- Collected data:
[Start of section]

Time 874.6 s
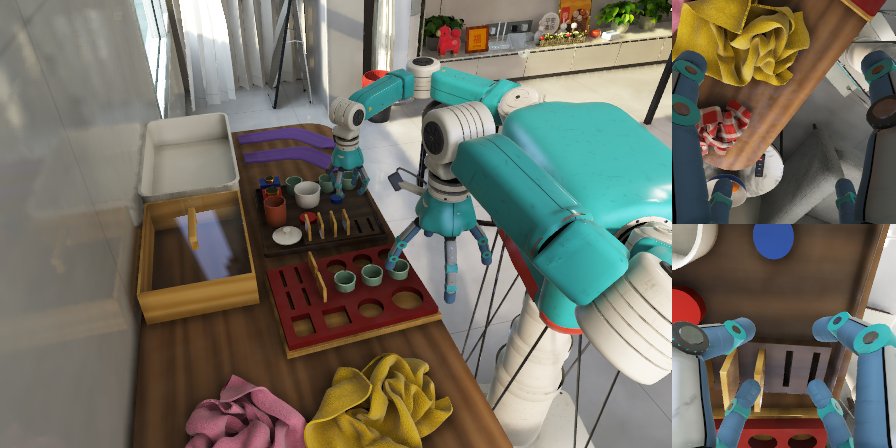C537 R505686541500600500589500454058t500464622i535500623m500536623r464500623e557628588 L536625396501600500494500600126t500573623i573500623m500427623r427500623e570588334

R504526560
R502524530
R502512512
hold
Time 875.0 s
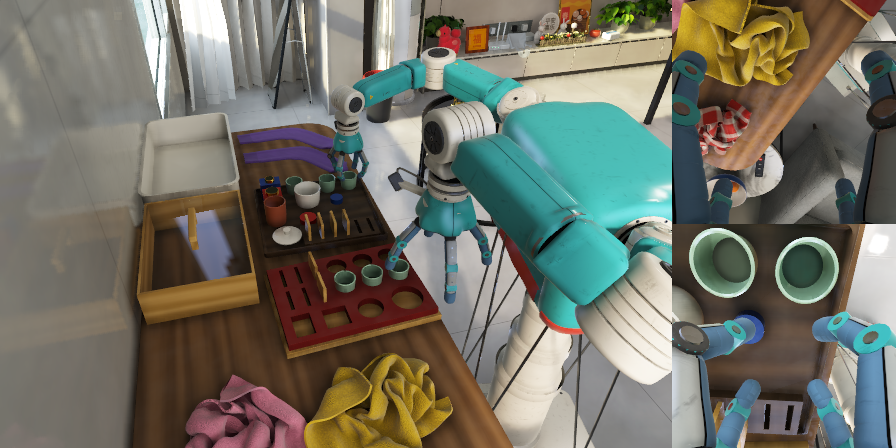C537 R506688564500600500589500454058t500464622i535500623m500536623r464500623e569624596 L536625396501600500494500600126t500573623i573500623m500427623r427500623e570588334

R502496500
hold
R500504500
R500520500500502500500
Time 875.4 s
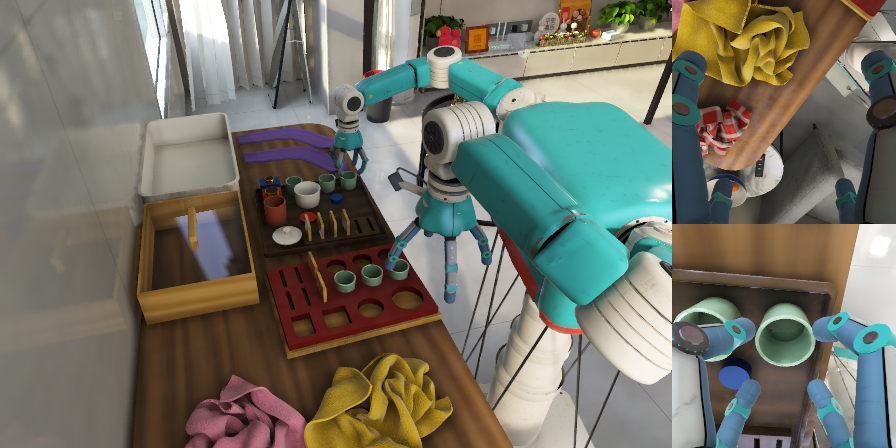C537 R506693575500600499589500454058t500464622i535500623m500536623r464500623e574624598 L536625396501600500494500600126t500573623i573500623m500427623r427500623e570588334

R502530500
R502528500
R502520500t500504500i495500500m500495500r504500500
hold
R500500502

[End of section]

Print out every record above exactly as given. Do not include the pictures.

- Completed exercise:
Time 874.6 s
C537 R505686541500600500589500454058t500464622i535500623m500536623r464500623e557628588 L536625396501600500494500600126t500573623i573500623m500427623r427500623e570588334

R504526560
R502524530
R502512512
hold
Time 875.0 s
C537 R506688564500600500589500454058t500464622i535500623m500536623r464500623e569624596 L536625396501600500494500600126t500573623i573500623m500427623r427500623e570588334

R502496500
hold
R500504500
R500520500500502500500
Time 875.4 s
C537 R506693575500600499589500454058t500464622i535500623m500536623r464500623e574624598 L536625396501600500494500600126t500573623i573500623m500427623r427500623e570588334

R502530500
R502528500
R502520500t500504500i495500500m500495500r504500500
hold
R500500502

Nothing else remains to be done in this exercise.